Large-Scale Data Analysis in the Cloud
At a Glance
- A very large RDF dataset
- multiple Data Analysis Tasks
- Map/Reduce and Hadoop on Amazon's Elastic Compute Cloud
- 100 dollars in Amazon credit per student
- A competition
Description
In this seminar the student's task is to implement analyses for a very large RDF dataset. We will use the well-known Map/Reduce paradigm for parallelization such that initial computations and testing on a data subset can be performed on our in-house Hadoop cluster. Final results will be computed on Amazon's Elastic Compute Cloud (EC2).
The seminar will be organized as a competition. We will form teams. Each team deals with the same set of (ranked) problems.
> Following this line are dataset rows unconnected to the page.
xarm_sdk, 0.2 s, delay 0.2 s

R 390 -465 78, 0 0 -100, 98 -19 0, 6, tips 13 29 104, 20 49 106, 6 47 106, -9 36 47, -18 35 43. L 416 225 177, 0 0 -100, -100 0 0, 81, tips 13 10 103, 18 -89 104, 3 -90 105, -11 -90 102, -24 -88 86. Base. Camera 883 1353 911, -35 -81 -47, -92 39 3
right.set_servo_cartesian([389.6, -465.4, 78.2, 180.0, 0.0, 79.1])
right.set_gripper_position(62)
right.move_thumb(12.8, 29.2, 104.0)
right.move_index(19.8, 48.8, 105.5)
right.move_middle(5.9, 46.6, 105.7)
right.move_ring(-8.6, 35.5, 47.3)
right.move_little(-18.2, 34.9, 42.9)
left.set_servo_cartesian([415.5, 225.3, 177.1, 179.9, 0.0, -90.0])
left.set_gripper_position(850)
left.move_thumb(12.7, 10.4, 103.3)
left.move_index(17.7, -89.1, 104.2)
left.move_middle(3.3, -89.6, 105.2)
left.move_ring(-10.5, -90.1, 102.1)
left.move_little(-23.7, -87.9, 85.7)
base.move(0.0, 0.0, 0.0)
The team that solves the most higher-ranking problems most efficiently will win the competition.
Organization
- 12 master students, 6 teams (2 members each)
- we provide a dataset and a ranked set of tasks
- you work in teams to solve these tasks
- your team may need to trade off quality of individual solutions for solving all tasks during the course of the seminar
- teams compete against each other
- teams must not contain more than one student of a former MapReduce seminar
- interested students are required to attend the first meeting
- Supervisors: Johannes Lorey, Christoph Böhm
- date: 22.04.2010 (first session)
- place: A-1.1.
Educational Objective
- understand to deal with and preprocess very large datasets
- implement parallel algorithms using Map/Reduce
- find most efficient solutions
- work with real-world cloud, deal with resource constraints
- autonomous teamwork
Requirements
- You are expected to show up in all sessions and personal meetings.
- You have to design and implement Map/Reduce solutions in Java.
- Give a talk about your solutions. Your fellow students are asked to discuss and comment your work and results.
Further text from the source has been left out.